The current studies mostly use short-term pot experiments or field trials to understand quantitative relationships regarding heavy metal concentrations in soil–crop systems. Large spatiotemporal differences in the experimental conditions between pot experiments and field trials often lead to inconsistent experimental results. Consequently, heavy metal thresholds in soil often failed to meet the requirements of soil pollution risk assessment, with relatively poor reliability. Determining quantitative relationships and studying the dynamic changes of heavy metal thresholds in long-term field trials may become future research topics.

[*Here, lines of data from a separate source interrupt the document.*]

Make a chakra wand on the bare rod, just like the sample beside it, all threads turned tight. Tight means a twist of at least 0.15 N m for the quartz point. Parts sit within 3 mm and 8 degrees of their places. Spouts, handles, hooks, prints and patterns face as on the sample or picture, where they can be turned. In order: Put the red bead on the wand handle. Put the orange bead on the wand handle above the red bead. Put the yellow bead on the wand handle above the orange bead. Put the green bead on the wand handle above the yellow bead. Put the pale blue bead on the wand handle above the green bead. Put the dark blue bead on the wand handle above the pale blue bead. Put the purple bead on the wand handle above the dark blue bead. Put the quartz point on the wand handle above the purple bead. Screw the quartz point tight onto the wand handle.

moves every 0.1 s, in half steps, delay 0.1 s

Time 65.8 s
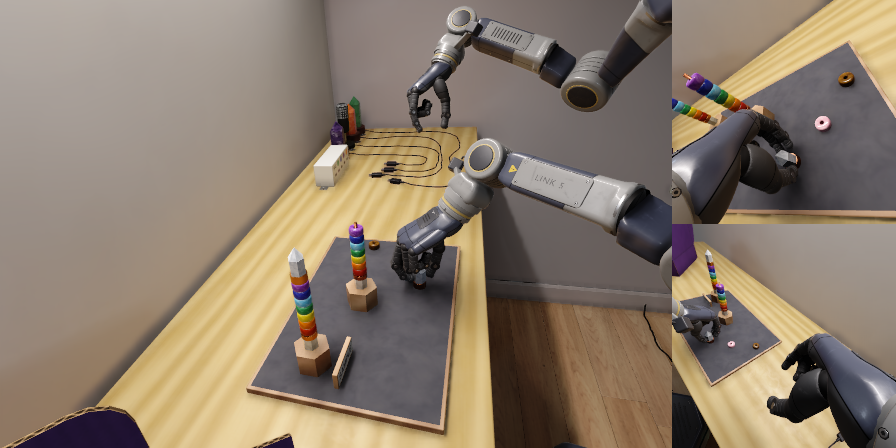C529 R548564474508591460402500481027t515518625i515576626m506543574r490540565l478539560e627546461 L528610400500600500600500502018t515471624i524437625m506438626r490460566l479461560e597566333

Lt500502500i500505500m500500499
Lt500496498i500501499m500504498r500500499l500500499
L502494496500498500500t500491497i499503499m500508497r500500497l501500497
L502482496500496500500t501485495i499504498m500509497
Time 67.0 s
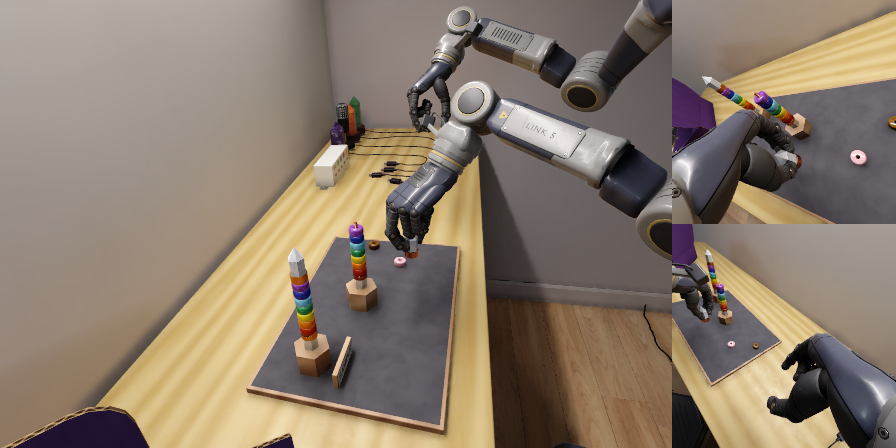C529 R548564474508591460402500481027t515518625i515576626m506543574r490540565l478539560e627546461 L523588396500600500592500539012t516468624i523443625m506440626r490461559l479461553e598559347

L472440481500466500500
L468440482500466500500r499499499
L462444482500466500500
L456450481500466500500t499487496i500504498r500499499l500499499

4.4.3. Derivation of Heavy Metal Thresholds Based on Their Bioavailability in Soil

At present, methods for determining heavy metal thresholds in farmland soil mainly consider the total amount of heavy metals as evaluation standards. However, the total amount of heavy metals cannot fully represent the actual toxic effects on crops and humans. The pH, organic matter content, and other factors should be considered for the derivation of heavy metal thresholds, and this requires research innovations. Therefore, the construction of new derivation methods for thresholds based on the bioavailable state of heavy metals in the soil may be an important development direction.

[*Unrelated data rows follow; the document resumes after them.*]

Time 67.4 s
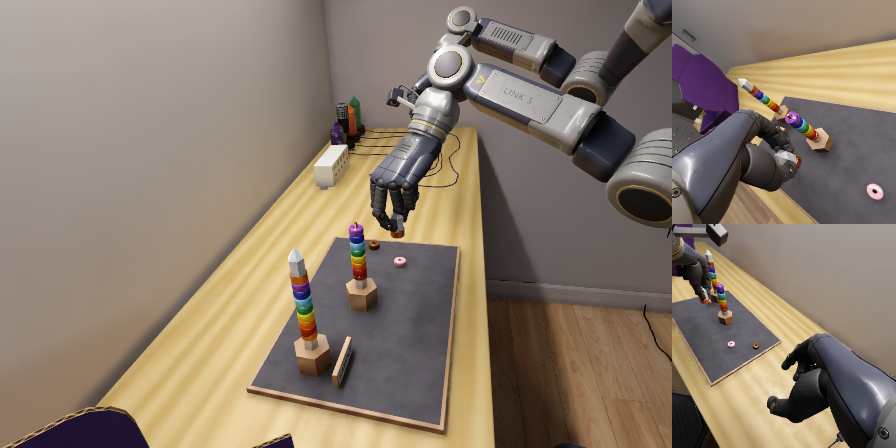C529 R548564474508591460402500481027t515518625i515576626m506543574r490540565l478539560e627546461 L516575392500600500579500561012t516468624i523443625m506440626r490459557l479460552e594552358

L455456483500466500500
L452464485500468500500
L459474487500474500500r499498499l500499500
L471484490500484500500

4.4.4. Establishment of Soil Environmental Benchmarks

Soil environmental benchmarks based on heavy metal thresholds can scientifically reflect the risk of heavy metal contamination in soil on related receptors. They can guide the formulation of soil environmental quality standards and subsequent pollution risk assessment. However, the current soil environmental benchmarks in many countries are hard to meet; therefore, there is a need to scientifically formulate soil environmental quality standards. For example, heavy metal threshold values based on different pH levels and land-use types were established in the China’s current farmland soil environmental quality standard (GB15618-2018). This standard can be beneficial to determine different farmland soil pollution levels preliminarily. However, this standard did not take into account other factors influencing heavy metal thresholds, such as soil types, soil physical and chemical properties (such as redox potential, soil organic matter, and ionic strength), and crop varieties. As a result, it may cause risk assessment results to deviate from reality, which can lead to “overprotection” or to “inadequate protection” in relation to soil environmental quality safety. Therefore, establishing more scientific and rational soil environmental benchmarks regarding heavy metal thresholds in soil may be important research direction.

5. Conclusions

Based on a big data analysis of 1106 studies, the following results on heavy metal thresholds in soils were obtained: (1) Environmental Sciences and Ecology, Agriculture, and Engineering were the three main disciplines concerned with heavy metal threshold research. (2) Journals, countries and institutions with the highest number of articles published were identified, and the development and evolution of these studies during the two decades were demonstrated. (3) Systematical analysis of external influencing factors (such as heavy metal levels in soil, soil pH, redox potential, soil organic matter, and ionic strength) and internal factors (e.g., crop genotype), of derivation methods (such as point model, probability model, and empirical model), and of application aspects of heavy metal threshold studies from 2001 to 2020 was carried out. (4) Challenges and future prospects of heavy metal threshold studies were proposed, indicating that research should focus on the relationships between human health risks and the established thresholds of heavy metals in soil, the derivation of thresholds based on the bioavailability of heavy metals and long-term field trials, and the establishment of more scientific and rational soil environmental benchmarks.